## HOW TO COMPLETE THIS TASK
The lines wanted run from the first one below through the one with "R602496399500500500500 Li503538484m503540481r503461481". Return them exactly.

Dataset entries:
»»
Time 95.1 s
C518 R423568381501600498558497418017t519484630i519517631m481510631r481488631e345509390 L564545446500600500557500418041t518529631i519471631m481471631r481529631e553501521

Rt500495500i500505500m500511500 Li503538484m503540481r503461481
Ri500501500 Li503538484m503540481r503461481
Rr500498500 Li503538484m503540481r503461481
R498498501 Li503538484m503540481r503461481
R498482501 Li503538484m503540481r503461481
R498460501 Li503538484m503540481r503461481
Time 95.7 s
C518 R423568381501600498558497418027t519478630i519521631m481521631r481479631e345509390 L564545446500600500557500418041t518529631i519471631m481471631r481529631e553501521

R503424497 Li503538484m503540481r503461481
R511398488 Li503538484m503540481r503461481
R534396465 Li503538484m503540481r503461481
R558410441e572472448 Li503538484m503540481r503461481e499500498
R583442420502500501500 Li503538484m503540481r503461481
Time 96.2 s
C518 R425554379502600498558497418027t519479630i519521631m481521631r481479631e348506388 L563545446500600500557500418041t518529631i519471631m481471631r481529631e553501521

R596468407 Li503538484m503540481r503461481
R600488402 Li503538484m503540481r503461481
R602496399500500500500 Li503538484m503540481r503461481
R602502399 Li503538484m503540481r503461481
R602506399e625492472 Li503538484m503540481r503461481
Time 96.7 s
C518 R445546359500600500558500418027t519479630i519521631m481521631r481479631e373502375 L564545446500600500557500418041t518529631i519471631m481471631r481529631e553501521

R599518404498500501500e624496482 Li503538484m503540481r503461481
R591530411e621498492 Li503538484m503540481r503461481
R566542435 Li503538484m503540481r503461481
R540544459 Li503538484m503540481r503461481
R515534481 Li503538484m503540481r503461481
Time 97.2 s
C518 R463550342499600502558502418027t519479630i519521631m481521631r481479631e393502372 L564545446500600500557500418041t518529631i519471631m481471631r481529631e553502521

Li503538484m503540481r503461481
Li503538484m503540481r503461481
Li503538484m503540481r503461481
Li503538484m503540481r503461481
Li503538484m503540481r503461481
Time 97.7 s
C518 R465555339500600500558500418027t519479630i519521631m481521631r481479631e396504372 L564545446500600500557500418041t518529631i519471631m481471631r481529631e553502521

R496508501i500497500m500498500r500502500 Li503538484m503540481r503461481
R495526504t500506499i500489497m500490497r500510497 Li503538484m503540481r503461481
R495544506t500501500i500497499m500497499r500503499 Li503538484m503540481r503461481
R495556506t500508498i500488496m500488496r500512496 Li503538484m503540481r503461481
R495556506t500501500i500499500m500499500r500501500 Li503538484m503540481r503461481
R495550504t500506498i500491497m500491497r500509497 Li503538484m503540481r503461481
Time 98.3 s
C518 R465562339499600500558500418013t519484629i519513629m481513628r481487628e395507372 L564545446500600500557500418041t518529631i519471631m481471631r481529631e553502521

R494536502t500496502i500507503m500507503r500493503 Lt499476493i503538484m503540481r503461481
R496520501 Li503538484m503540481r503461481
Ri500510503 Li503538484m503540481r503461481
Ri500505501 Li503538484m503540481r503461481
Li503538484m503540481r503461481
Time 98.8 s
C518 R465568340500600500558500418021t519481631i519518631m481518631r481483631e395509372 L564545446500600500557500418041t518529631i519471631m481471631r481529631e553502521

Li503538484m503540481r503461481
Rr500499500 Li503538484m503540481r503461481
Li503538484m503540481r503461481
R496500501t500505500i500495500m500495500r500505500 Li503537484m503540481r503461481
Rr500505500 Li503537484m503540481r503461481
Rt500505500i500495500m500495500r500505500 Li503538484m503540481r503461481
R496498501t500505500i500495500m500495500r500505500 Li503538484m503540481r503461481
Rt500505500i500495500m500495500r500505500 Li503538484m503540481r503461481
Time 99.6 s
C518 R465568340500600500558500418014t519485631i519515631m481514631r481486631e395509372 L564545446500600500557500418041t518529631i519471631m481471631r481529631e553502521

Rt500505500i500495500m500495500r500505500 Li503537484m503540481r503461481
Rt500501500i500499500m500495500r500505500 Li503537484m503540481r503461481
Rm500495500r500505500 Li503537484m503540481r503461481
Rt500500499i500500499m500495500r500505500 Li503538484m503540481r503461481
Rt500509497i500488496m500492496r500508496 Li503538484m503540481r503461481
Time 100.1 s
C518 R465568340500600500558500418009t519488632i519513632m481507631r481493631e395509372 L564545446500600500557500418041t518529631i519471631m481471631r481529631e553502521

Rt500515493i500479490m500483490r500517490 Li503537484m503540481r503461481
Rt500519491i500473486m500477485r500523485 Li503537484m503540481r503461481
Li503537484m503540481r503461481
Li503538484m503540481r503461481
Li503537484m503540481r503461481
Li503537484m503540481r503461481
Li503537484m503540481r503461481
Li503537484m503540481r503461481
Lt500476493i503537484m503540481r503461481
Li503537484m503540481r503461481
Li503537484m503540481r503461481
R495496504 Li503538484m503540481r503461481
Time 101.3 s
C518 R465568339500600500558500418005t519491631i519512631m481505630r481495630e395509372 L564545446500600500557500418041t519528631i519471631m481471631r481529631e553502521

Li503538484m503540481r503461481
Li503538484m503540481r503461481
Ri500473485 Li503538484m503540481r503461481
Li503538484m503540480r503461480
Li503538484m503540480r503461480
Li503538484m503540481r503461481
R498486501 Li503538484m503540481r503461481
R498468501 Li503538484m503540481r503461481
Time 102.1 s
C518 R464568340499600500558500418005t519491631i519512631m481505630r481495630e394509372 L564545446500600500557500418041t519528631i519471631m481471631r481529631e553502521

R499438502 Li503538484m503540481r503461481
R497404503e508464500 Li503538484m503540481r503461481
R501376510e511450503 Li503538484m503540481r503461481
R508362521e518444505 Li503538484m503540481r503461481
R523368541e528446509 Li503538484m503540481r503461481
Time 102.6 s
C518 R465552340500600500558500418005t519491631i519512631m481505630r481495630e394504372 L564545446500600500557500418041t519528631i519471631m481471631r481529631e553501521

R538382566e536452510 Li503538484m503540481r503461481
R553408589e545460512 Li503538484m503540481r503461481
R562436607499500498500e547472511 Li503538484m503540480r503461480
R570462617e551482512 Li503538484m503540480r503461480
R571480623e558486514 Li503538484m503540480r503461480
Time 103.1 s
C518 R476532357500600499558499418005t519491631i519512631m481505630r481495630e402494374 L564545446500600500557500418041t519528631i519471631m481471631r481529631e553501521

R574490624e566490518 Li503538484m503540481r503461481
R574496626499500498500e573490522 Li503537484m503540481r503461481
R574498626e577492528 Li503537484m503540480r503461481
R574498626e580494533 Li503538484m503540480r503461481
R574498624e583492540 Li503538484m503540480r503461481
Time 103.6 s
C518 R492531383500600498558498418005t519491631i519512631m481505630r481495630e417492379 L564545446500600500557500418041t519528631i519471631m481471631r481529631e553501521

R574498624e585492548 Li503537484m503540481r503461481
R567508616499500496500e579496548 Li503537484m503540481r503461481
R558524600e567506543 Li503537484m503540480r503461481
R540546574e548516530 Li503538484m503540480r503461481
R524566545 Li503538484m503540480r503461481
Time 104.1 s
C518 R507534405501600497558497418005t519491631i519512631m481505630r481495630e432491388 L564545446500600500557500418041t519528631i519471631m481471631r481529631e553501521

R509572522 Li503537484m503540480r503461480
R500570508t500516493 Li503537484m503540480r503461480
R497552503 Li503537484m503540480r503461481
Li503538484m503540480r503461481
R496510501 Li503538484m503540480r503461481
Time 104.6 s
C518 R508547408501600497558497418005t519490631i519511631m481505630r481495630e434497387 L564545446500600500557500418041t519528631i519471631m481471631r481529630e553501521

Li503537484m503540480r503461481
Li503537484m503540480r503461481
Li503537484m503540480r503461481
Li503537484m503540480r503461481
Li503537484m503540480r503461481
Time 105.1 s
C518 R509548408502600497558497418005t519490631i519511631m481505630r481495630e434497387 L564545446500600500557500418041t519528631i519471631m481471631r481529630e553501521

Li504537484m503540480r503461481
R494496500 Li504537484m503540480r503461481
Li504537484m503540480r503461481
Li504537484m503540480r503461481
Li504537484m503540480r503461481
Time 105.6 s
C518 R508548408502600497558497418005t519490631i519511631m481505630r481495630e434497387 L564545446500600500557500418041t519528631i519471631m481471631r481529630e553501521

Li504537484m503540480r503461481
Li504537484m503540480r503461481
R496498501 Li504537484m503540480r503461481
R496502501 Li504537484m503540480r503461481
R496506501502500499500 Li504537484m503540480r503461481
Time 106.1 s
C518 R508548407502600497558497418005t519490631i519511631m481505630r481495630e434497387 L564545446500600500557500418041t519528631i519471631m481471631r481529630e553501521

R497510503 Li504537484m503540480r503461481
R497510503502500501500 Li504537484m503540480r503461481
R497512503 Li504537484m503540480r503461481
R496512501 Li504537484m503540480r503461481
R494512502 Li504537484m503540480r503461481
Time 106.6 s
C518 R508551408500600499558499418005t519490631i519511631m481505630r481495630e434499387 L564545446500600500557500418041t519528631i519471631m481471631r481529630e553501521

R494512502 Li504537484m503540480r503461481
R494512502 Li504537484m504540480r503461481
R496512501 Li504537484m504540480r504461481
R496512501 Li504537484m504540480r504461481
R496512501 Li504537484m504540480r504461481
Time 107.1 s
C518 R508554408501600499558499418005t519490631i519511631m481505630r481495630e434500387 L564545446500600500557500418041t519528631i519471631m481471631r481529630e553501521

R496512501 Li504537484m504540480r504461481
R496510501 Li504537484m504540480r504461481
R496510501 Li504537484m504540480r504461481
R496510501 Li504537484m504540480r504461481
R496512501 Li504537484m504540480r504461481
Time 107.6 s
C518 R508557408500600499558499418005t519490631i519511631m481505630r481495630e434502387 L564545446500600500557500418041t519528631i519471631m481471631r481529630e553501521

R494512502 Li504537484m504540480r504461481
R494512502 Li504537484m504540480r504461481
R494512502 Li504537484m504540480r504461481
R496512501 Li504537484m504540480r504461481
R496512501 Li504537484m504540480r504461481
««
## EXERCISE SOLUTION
Time 95.1 s
C518 R423568381501600498558497418017t519484630i519517631m481510631r481488631e345509390 L564545446500600500557500418041t518529631i519471631m481471631r481529631e553501521

Rt500495500i500505500m500511500 Li503538484m503540481r503461481
Ri500501500 Li503538484m503540481r503461481
Rr500498500 Li503538484m503540481r503461481
R498498501 Li503538484m503540481r503461481
R498482501 Li503538484m503540481r503461481
R498460501 Li503538484m503540481r503461481
Time 95.7 s
C518 R423568381501600498558497418027t519478630i519521631m481521631r481479631e345509390 L564545446500600500557500418041t518529631i519471631m481471631r481529631e553501521

R503424497 Li503538484m503540481r503461481
R511398488 Li503538484m503540481r503461481
R534396465 Li503538484m503540481r503461481
R558410441e572472448 Li503538484m503540481r503461481e499500498
R583442420502500501500 Li503538484m503540481r503461481
Time 96.2 s
C518 R425554379502600498558497418027t519479630i519521631m481521631r481479631e348506388 L563545446500600500557500418041t518529631i519471631m481471631r481529631e553501521

R596468407 Li503538484m503540481r503461481
R600488402 Li503538484m503540481r503461481
R602496399500500500500 Li503538484m503540481r503461481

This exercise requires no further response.